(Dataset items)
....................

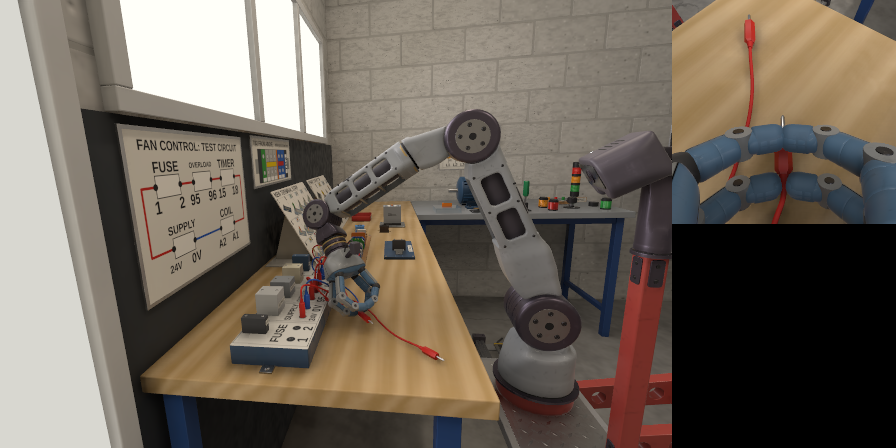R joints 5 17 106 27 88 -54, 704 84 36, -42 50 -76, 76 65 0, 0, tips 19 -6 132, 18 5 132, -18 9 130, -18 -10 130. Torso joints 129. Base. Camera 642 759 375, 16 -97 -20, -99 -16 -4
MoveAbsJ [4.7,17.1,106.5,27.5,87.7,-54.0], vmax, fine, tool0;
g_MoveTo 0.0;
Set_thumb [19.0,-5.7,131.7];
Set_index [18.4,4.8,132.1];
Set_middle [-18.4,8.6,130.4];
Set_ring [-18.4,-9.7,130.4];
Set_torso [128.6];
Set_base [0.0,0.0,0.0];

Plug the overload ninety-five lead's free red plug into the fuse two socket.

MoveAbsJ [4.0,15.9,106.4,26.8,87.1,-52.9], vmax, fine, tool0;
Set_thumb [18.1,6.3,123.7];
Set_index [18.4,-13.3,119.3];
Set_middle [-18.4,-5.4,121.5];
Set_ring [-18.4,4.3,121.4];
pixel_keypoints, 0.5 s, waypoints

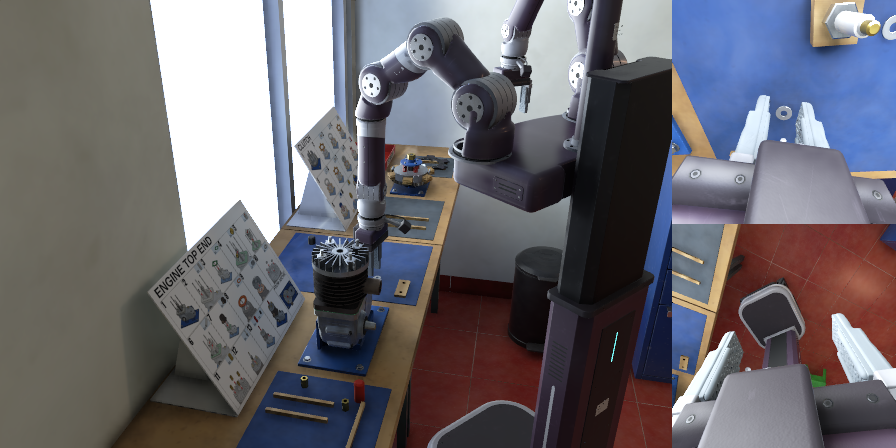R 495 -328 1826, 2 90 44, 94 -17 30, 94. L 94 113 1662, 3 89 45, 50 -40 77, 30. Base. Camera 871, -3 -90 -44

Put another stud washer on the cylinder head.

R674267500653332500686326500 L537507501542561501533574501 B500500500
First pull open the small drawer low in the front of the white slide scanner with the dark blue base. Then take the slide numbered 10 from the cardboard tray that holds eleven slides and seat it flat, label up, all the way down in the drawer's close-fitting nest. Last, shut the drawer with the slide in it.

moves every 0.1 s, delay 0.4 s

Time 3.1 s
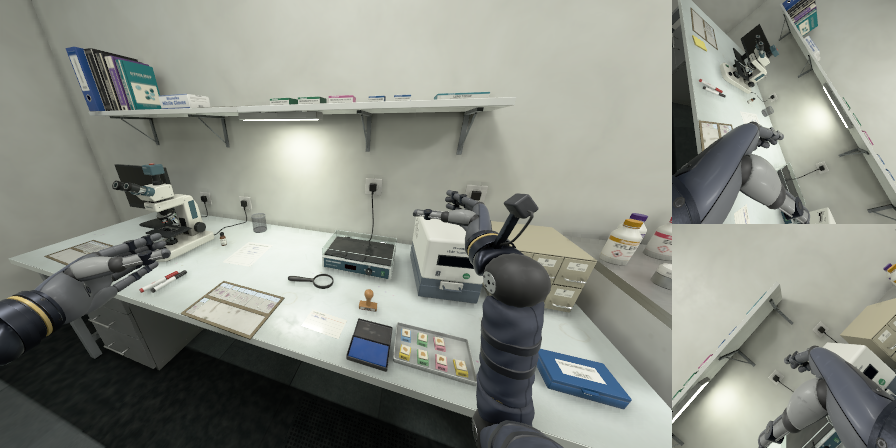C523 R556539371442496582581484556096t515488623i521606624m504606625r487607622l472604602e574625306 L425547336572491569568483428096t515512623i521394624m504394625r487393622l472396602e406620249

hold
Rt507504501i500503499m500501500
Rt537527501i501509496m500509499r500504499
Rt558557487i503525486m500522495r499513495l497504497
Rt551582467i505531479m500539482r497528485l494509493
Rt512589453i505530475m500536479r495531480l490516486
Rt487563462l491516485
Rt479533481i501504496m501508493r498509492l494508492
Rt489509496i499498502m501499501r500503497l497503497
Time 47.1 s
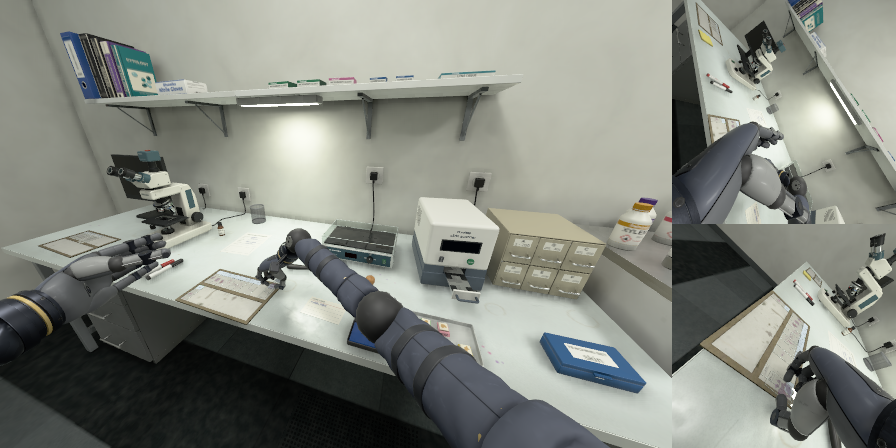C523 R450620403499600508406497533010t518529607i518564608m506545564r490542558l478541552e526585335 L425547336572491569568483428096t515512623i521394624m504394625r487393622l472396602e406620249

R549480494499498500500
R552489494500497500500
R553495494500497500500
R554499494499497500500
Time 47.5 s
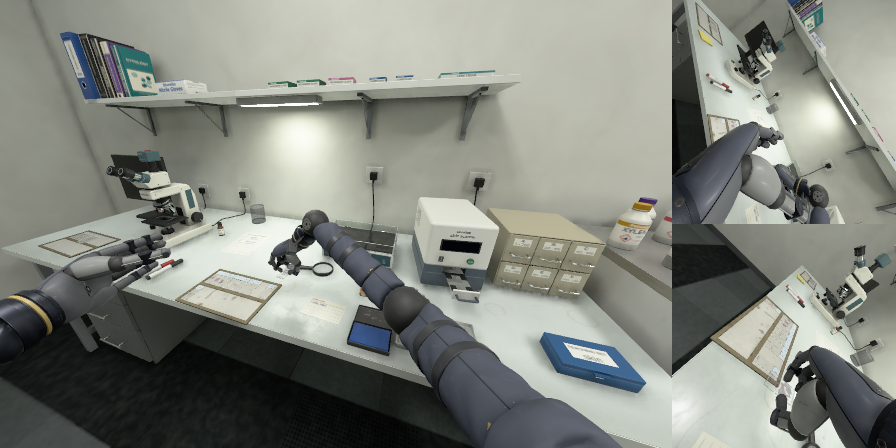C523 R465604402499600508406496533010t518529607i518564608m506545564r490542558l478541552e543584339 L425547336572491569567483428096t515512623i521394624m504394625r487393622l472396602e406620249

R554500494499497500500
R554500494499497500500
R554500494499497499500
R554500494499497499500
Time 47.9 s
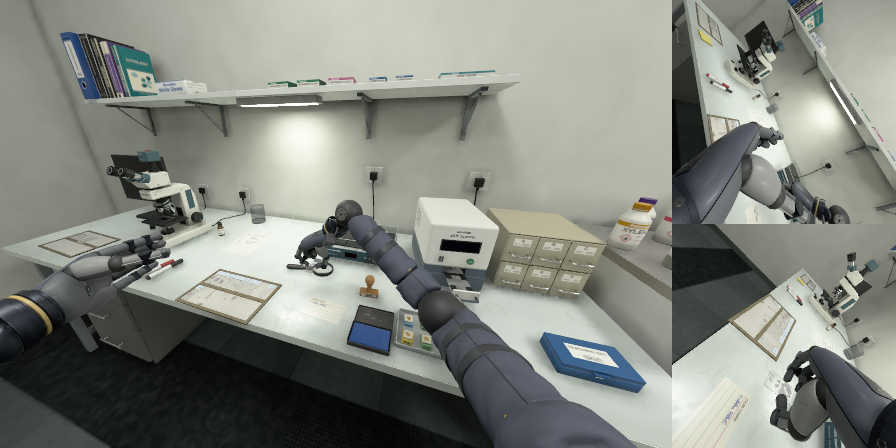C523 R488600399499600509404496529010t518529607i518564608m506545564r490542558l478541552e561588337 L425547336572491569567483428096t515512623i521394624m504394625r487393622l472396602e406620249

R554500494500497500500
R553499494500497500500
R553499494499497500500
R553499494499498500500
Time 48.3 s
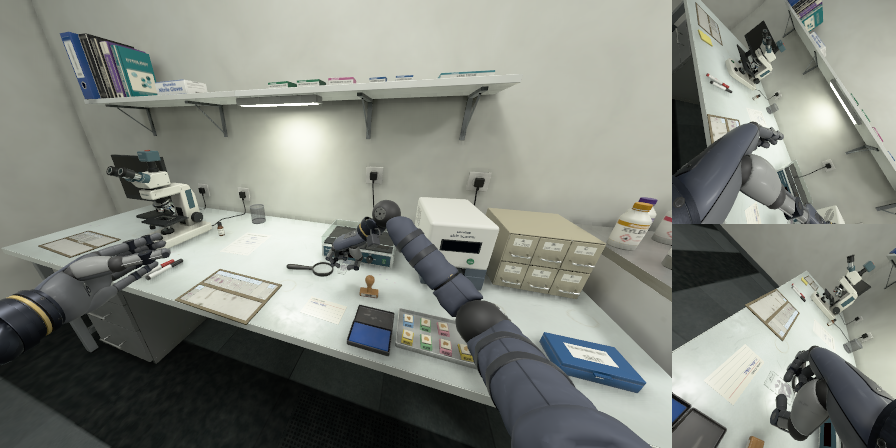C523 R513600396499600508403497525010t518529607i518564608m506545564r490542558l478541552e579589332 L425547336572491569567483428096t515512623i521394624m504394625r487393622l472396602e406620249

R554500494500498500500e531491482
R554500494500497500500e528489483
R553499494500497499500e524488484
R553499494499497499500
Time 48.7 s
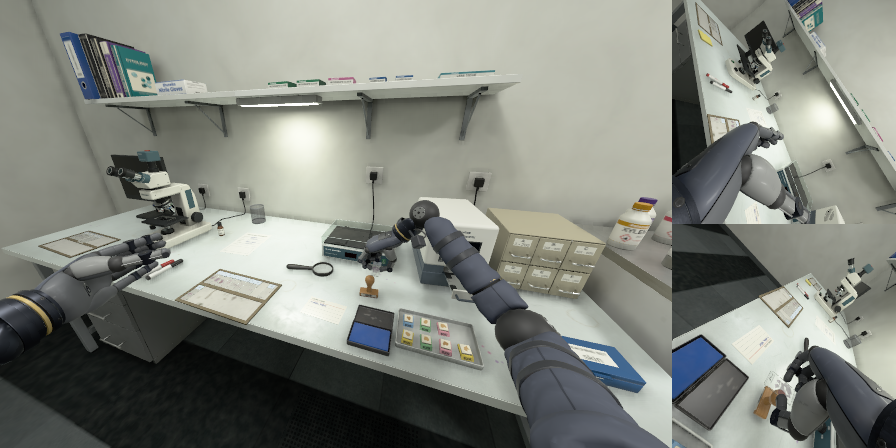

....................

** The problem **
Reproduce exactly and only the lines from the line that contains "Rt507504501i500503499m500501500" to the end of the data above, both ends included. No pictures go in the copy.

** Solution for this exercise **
Rt507504501i500503499m500501500
Rt537527501i501509496m500509499r500504499
Rt558557487i503525486m500522495r499513495l497504497
Rt551582467i505531479m500539482r497528485l494509493
Rt512589453i505530475m500536479r495531480l490516486
Rt487563462l491516485
Rt479533481i501504496m501508493r498509492l494508492
Rt489509496i499498502m501499501r500503497l497503497
Time 47.1 s
C523 R450620403499600508406497533010t518529607i518564608m506545564r490542558l478541552e526585335 L425547336572491569568483428096t515512623i521394624m504394625r487393622l472396602e406620249

R549480494499498500500
R552489494500497500500
R553495494500497500500
R554499494499497500500
Time 47.5 s
C523 R465604402499600508406496533010t518529607i518564608m506545564r490542558l478541552e543584339 L425547336572491569567483428096t515512623i521394624m504394625r487393622l472396602e406620249

R554500494499497500500
R554500494499497500500
R554500494499497499500
R554500494499497499500
Time 47.9 s
C523 R488600399499600509404496529010t518529607i518564608m506545564r490542558l478541552e561588337 L425547336572491569567483428096t515512623i521394624m504394625r487393622l472396602e406620249

R554500494500497500500
R553499494500497500500
R553499494499497500500
R553499494499498500500
Time 48.3 s
C523 R513600396499600508403497525010t518529607i518564608m506545564r490542558l478541552e579589332 L425547336572491569567483428096t515512623i521394624m504394625r487393622l472396602e406620249

R554500494500498500500e531491482
R554500494500497500500e528489483
R553499494500497499500e524488484
R553499494499497499500
Time 48.7 s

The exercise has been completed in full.